The Buyer gives Tuftmaster a Security Interest in all of the Buyer's present and after-acquired property in which Goods or materials supplied or financed by Tuftmaster have been attached or incorporated.


The Buyer gives Tuftmaster a Security Interest in all of the Buyer's present and after-acquired property in which Goods or materials supplied or financed by Tuftmaster have been attached or incorporated.


28.1 The Buyer hereby acknowledges that these Terms and Conditions of Trade constitute a security agreement which creates a security interest in favour of Tuftmaster in all Goods previously supplied by Tuftmaster to the Buyer (if any) and all after acquired Goods supplied by Tuftmaster to the Buyer (or for the Buyer's account) to secure the payment from time to time and at a time, including future advances. The Buyer agrees to grant a "Purchase Money Security Interest" to Tuftmaster.

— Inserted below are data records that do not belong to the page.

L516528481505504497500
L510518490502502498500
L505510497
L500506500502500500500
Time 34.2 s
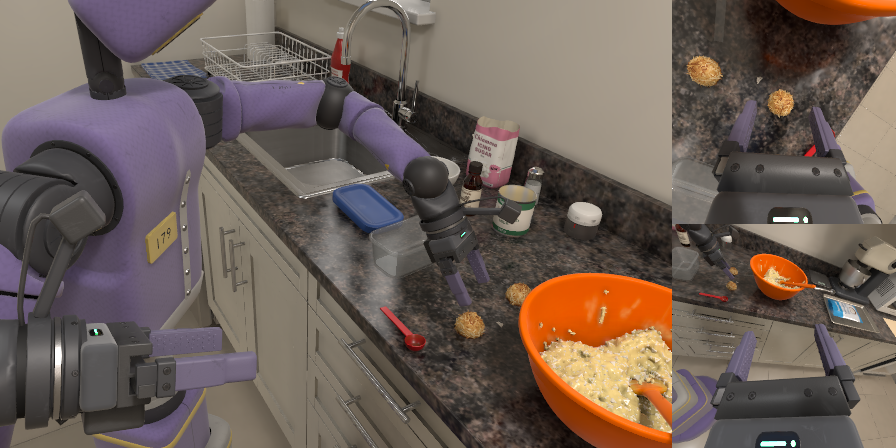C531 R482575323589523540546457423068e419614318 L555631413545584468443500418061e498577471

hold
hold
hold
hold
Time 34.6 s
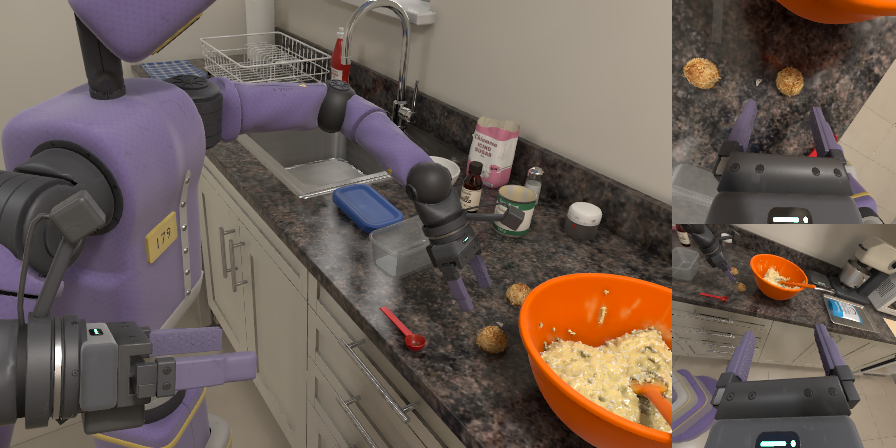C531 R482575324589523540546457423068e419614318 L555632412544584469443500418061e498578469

28.2 The Buyer acknowledges and agrees that by assenting to these terms the Buyer grants a security interest (by virtue of the retention of title clause in these Terms and Conditions of Trade) to Tuftmaster and all Goods previously supplied by Tuftmaster to the Buyer (or for the Buyer's account) and these terms shall apply notwithstanding anything express or implied to the contrary contained in the Buyer's purchase order.

28.3 The Buyer undertakes to:

28.3.1 sign any further documents and/or provide any further information (which information the Buyer warrants to be complete, accurate and up-to-date in all respects) which Tuftmaster may reasonably require to enable registration of a financing statement or financing change statement on the Personal Property Securities Register ("PPSR");

28.3.2 not register a financing change statement as defined in section 10 of the PPSA or make a demand to alter the financing statement pursuant to section 178 of the PPSA in respect of the Goods without the prior written consent of Tuftmaster;

28.3.3 give Tuftmaster not less than 14 days' written notice of any proposed change in the Buyer's name and/or any other changes in the Buyer's details (including by not limited to changes in the Buyer's address, facsimile number, email address, trading name or business practice);

28.3.4 pay all costs incurred by Tuftmaster in enforcing or attempting to enforce the security interest created by these Terms and Conditions of Trade

28.3.5 be responsible for the full costs incurred by Tuftmaster (including actual legal fees and disbursements on a solicitor and client basis) in obtaining an order pursuant to section 182 of the PPSA; and

28.3.6 the Buyer waives any rights it may have under sections 115 of the PPSA upon enforcement.

28.4 Pursuant to section 157 of the PPSA, unless otherwise agreed to in writing by Tuftmaster, the Buyer waives the right to receive the verification statement in respect of any financing statement or financing change statement relating to the security interest.

28.5 The Buyer agrees that immediately on request by Tuftmaster the Buyer will procure from any persons considered by Tuftmaster to be relevant to its security position such agreement and waivers as Tuftmaster may at any time require.